Petitioning families call for ban on pavement parking in Coventry

Correspondent 9th Feb, 2017

PETITIONING families are calling for a ban on pavement parking in Coventry.

But council officers are recommending councillors work within existing measures – adopting two years ago – to tackle the problem.

A petition with dozens of signatures, supported by ward councillor Jim O’Boyle, calls for more enforcement against motorists who park on pavements.

It states pavement parking is “socially inconsiderate and unacceptable nuisance” and “presents a hazard and inconvenience to pedestrians and other legitimate users especially those who are disabled, and require access such as emergency services.

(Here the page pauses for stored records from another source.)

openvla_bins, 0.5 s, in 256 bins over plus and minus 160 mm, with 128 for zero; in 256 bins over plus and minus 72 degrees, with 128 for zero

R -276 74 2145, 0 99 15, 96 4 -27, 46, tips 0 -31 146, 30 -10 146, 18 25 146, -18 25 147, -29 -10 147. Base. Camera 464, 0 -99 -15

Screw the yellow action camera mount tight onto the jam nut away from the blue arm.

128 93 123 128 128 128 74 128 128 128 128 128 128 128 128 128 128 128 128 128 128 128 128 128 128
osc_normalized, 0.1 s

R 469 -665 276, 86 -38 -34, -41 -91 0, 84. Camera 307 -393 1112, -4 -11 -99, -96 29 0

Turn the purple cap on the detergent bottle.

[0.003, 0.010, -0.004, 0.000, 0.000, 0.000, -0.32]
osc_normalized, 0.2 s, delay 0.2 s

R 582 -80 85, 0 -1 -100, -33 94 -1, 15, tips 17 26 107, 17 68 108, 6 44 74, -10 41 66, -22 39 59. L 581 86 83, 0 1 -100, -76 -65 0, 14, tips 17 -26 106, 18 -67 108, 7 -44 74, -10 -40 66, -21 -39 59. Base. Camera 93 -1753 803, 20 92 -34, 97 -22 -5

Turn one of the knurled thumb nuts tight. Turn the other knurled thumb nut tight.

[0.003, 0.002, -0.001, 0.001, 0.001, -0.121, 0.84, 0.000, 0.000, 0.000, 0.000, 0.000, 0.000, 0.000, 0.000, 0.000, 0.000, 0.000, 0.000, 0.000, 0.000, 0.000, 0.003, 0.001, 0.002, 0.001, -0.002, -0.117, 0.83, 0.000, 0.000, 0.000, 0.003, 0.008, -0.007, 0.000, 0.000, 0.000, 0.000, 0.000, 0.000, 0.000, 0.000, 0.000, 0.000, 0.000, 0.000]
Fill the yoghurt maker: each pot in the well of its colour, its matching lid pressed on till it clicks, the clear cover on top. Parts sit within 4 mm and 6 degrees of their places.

Vehicles leaking oil and diesel on the pavement, creating slip hazards, is also a concern.

The petitioners say pavement parking is not illegal as long as it is not a danger or obstruction, yet point to an apparent inconsistency that driving on the pavement is.

Cabinet member for city services, Labour councillor Jayne Innes, has been advised by council officers to endorse continuing with measures approved at the council in February 2015 – in response to a similar petition.

It means the council would:

* Continue to work with the police to deal with obstructions on the pavement.

* Continue to fund where possible “physical measures to remove parking that obstructs a footway as part of the verge parking programme.”

Council offers also say further measures which might have become law contained in a proposed Pavement Parking Bill did not progress through Parliament.

Councillor officers say the Bill would have tackled inconsistencies throughout England and Wales to make it clearer to all motorists that it is wrong to park on a footway without the specific permission of councils and police.

Options available to the council include introducing waiting restrictions where there are pavement parking issues, through Traffic Regulation Orders.

The law allows for the use of TROs to improve safety or traffic flow, and to preserve amenities of an area.

When making a TRO, the authorities also have to provide for convenient and safe movement for traffic and pedestrians, adequate parking, and public transport provision.